The researchers said in all major focal events the report studied, extremely burned areas were driven by the synchronized critical factors of weather, fuel moisture, and fuel abundance. That fact underscores the reality that no single bioclimatic factor can be blamed for severe fires.

The high-emission scenarios the researchers studied lead to significantly increased likelihoods of major fire events like those seen during the 2023-24 fire season. However, strong climate change mitigation efforts can avoid significant portions of increased risk, as emphasized by the researchers’ findings.

Harris, who is also a board member of the International Association of Wildland Fire, said stakeholders hope the scope of the report is expanded even further to include more communities and local agencies.

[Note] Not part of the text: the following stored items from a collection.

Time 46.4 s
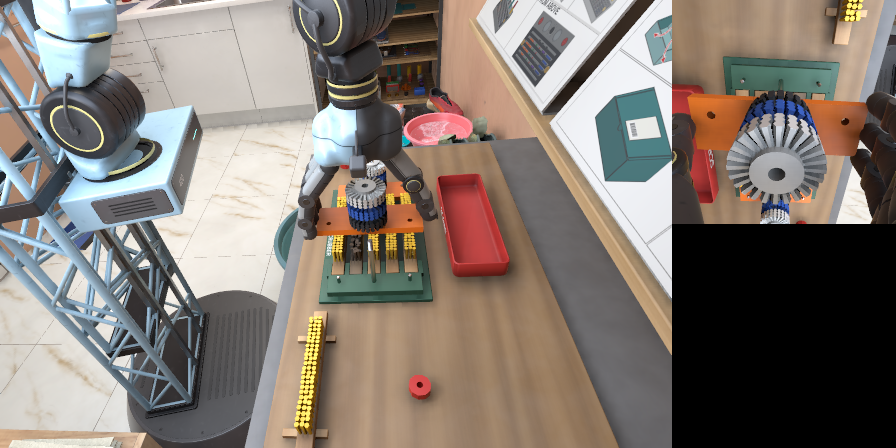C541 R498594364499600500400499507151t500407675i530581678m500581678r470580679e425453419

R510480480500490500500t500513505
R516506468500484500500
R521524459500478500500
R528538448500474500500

“The plan going forward is broadening the scope of the regional liaisons to have a rotating panel and ensure we have diversity in there, and making sure not just diverse people, but also academic and fire agencies’ relationships are maintained,” Harris said. “Making sure we reach out to smaller areas to make sure the report is capturing their experiences.”

Credit: Inciweb

Wildfires trigger national emergency in South America

Bolivia declared a National Emergency on Saturday due to ongoing, near-record-breaking wildfires burning throughout the country, according to the country’s defense ministry.

Wildfires burned at least 3 million hectares (7.5 million acres) throughout Bolivia so far this year, the nation’s highest hectare total since 2010, according to Brazil’s space research agency Inep. The agency recorded over 56,000 fire outbreaks between January and Sept. 8, which is 20,000 outbreaks higher than the country’s yearly average and is already the country’s third-highest annual outbreak total since 1998.

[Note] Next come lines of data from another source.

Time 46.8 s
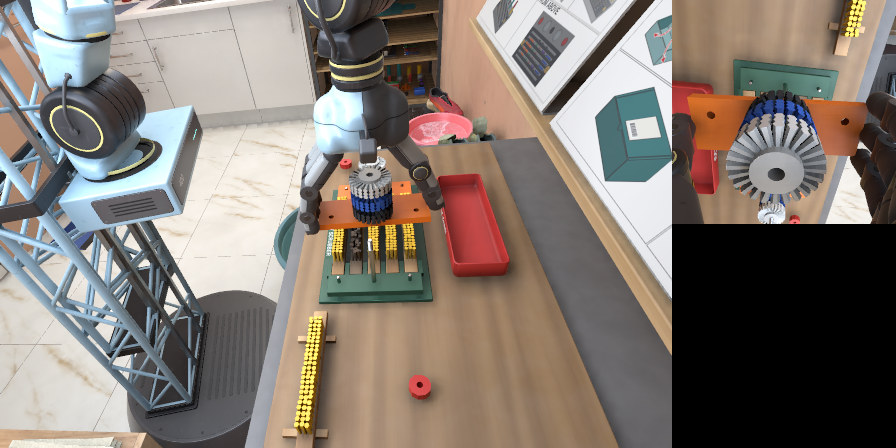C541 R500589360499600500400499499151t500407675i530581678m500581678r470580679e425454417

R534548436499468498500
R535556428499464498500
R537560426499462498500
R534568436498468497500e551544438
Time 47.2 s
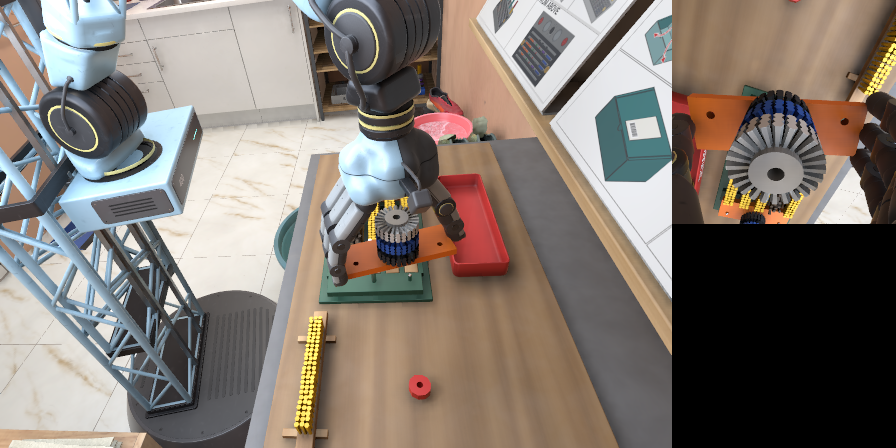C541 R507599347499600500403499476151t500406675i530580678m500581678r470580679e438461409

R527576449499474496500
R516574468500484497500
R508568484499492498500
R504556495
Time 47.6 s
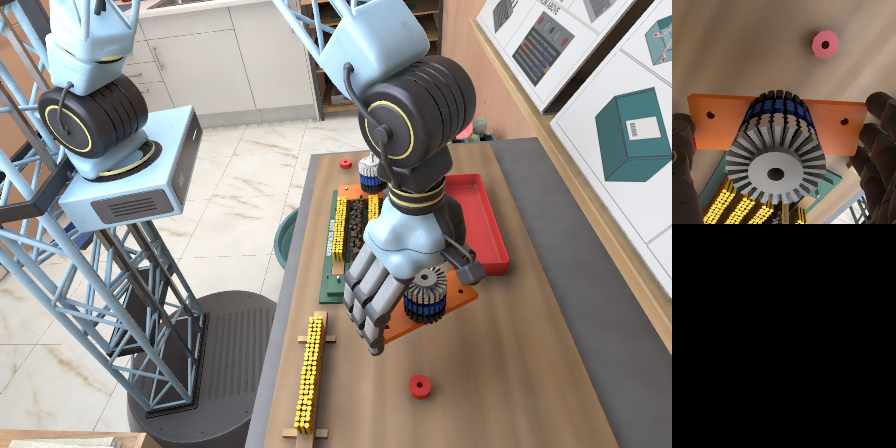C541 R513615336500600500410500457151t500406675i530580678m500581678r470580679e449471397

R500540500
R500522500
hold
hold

Bolivia’s wildfire season usually peaks in August and September, but officials are already preparing to continue fighting fires until the year’s end. The country saw its highest number of October, November, and December fire outbreaks ever recorded last year at 12,453, 9,426, and 1,347 outbreaks respectively.

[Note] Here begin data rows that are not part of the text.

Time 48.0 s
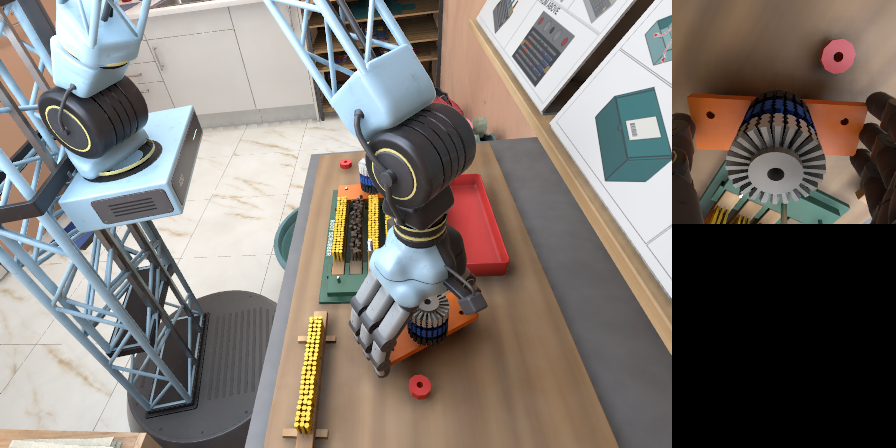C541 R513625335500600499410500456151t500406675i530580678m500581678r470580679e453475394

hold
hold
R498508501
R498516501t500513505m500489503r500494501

“The head of the Ministry of Defense explained that the national emergency will allow for a more agile and rapid dynamic in the procedures with countries interested in providing support to Bolivia to mitigate the fire,” the ministry’s statement read. “At the national level, there will be active and coordinated work with the governorates, municipalities, and institutions of the central government and others that have to do with mitigating fires, as well as attention to health and humanitarian issues for the affected populations and the firefighters who are working, said the authority.”

“Forest firefighters from the Armed Forces carry out NIGHT PATROLS to combat the fire in the Pantanal area, which includes the San Matías – Las Petas route, in the department of Santa Cruz” – Bolivia Ministry of Defense

South America’s highest wildfire activity so far this year are in Bolivia and areas of the Brazilian Amazon. Brazilian authorities also estimated 2024’s July was the worst July in two decades, with more than 22,000 active wildfires. Wildfire increases occurred around two weeks earlier than usual during fire season in the region, which historically has peaked in August and September.

Brazil’s above-average emissions are caused in part by wildfires burning across the Pantanal wetlands. The world’s largest tropical wetland and biodiversity haven has marked record-breaking wildfires this year, just four years after similar fires burned 13,300 acres of the preserve.

“We were just trying to recover from the 2020 fire, which devastated our Pantanal. We had not fully recovered and now we are facing this again,” said a volunteer firefighter with the Baia Negra Environmental Protection Area’s Association of Women Producers.

The Pantanal is the biome in Brazil that has dried up the most between 1985 and 2023. Annual water surface for the area last year was just under 944,000 acres — only 2 percent of the wetland biome was covered by water. The total is reportedly 61 percent under the historical average. The area was 50 percent drier in 2023 than it was in 2018 when the area’s last major flood happened.